The measures would breach its obligations under international law by preventing access to protection for thousands of refugees, Amnesty said.
Addressing Austria’s Parliament on Thursday, U.N. Secretary-General Ban Ki-moon said he was “concerned that European countries are now adopting increasingly restrictive immigration and refugee policies.”
“Such policies and measures negatively affect the obligations of member states under international humanitarian law and European law,” he said.
“I welcome the open discussions in Europe – including in Austria – on integration. But I am alarmed again about growing xenophobia here and beyond. All of Europe’s leaders should live up to the principles that have guided this continent.”

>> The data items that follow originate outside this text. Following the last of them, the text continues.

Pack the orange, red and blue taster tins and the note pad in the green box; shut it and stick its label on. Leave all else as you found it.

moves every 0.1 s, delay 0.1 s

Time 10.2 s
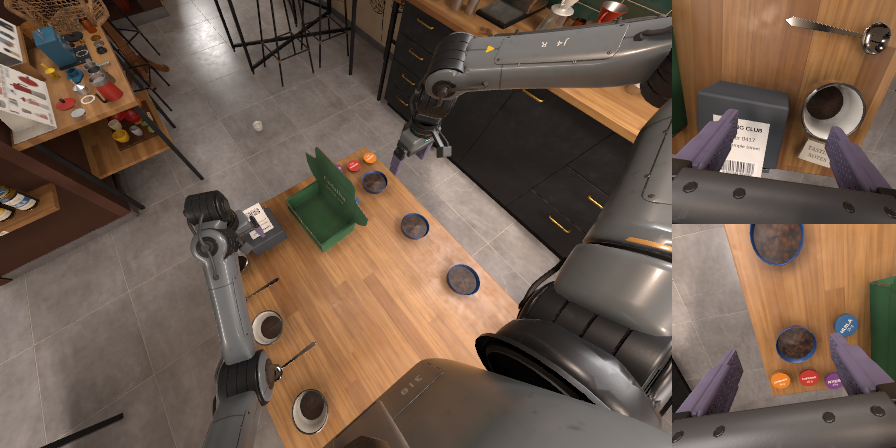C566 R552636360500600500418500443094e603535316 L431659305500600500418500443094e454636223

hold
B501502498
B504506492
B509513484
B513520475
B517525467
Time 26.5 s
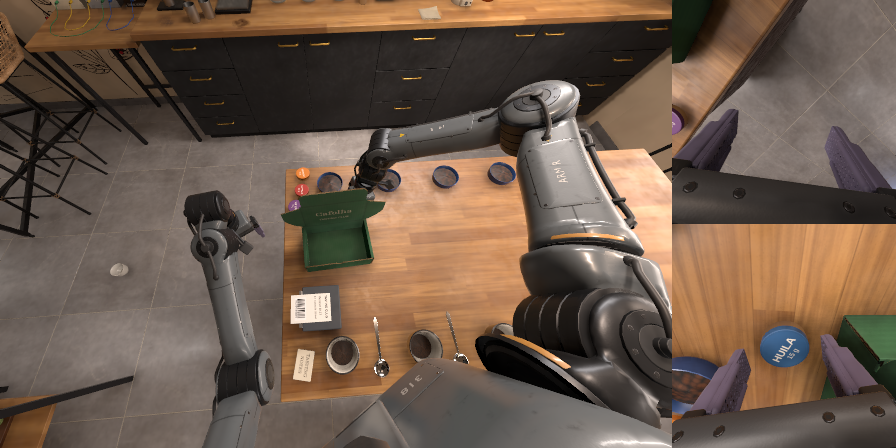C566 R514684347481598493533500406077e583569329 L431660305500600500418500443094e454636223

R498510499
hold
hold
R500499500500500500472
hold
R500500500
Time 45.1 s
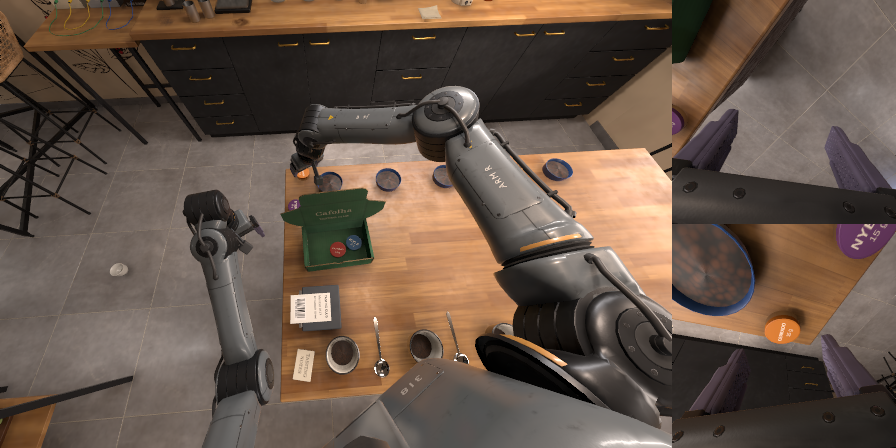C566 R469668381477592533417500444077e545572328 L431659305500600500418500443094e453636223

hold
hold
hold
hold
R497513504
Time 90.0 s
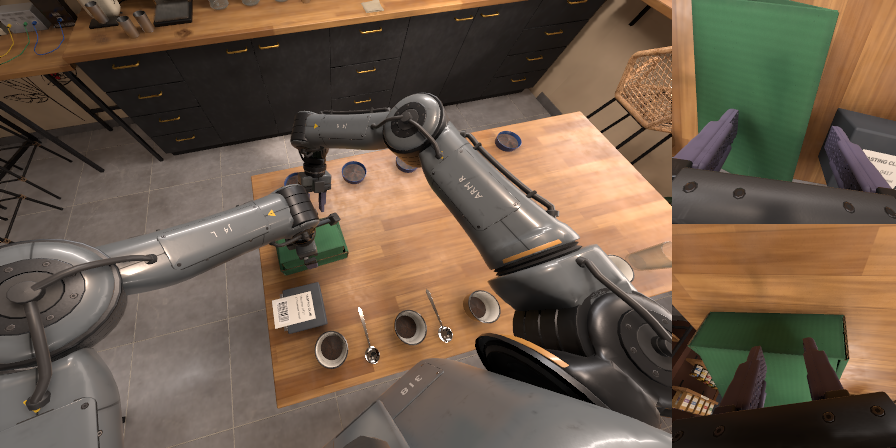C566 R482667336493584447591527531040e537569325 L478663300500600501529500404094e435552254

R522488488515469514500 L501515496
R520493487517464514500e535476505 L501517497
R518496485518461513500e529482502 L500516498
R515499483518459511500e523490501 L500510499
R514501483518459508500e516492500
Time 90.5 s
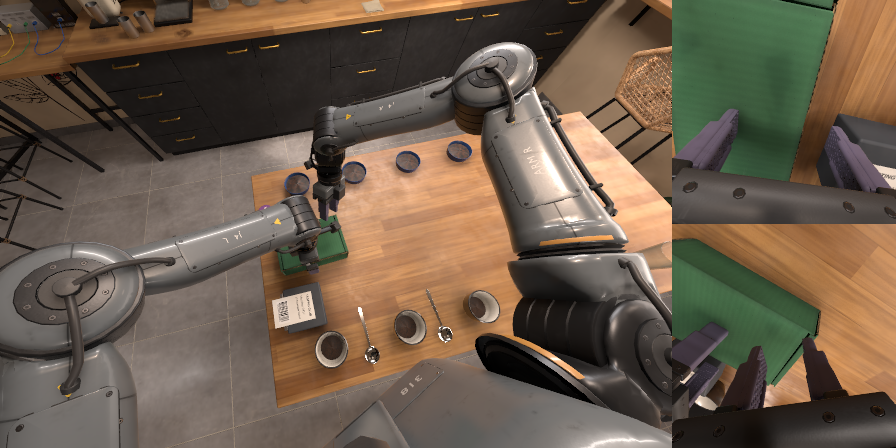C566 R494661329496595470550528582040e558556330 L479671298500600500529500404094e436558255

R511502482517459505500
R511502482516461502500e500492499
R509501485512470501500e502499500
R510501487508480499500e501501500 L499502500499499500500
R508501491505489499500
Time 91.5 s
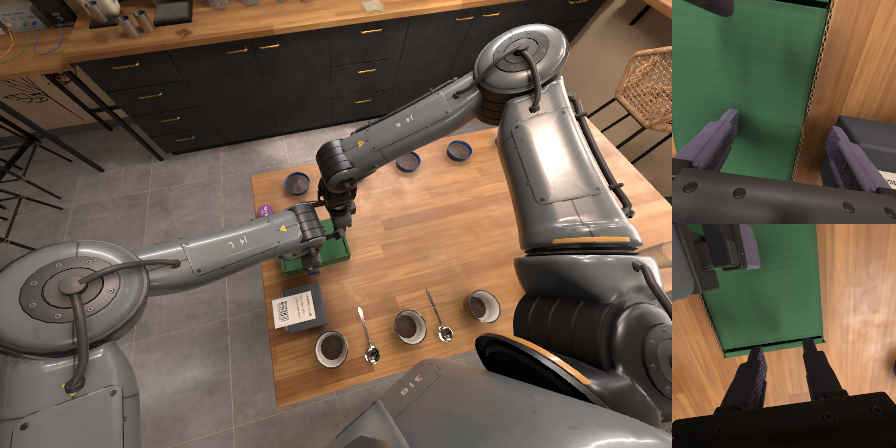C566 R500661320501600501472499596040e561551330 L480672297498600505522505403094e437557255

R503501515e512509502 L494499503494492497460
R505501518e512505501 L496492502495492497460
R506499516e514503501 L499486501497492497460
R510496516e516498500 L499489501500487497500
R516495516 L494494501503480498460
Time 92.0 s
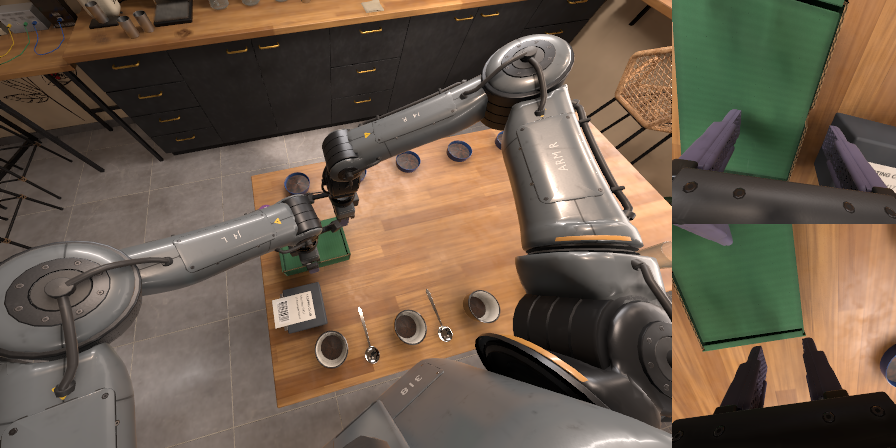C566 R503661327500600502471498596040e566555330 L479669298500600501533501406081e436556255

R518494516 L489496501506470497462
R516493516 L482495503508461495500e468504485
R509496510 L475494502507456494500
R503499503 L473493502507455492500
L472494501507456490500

But Grundboeck, the Interior Ministry spokesman, said Austria’s measures were necessary as vast numbers of refugees and migrants from the Middle East and Africa continue to make their way along the so-called Balkan route through southeastern European countries to prosperous “destination countries” in the north.
“What we cannot accept is that migrants just transit through countries without being registered and accommodated,” he said.
Austria has been primarily a transit point into Germany, the main destination country for migrants.
But it also received more than 88,000 asylum applications last year, he said.
New border fences proposed
The laws were passed as Austrian authorities announced they were making preparations to be able to erect a 370-meter (404-yard) fence at the Brenner Pass on the border with Italy as well as fences at two border crossings to Hungary.
Grundboeck said the preparations were in place so that authorities would be able to erect the fences if migrant flows required it.
A fence was recently erected along the Spielfeld border crossing between Austria and Slovenia, he said.
Italian Prime Minister Matteo Renzi condemned the news of the potential closure of the Brenner Pass, saying that “the possibility of closing the Brenner is blatantly against the European rules, as well as against history, against logic and against the future.”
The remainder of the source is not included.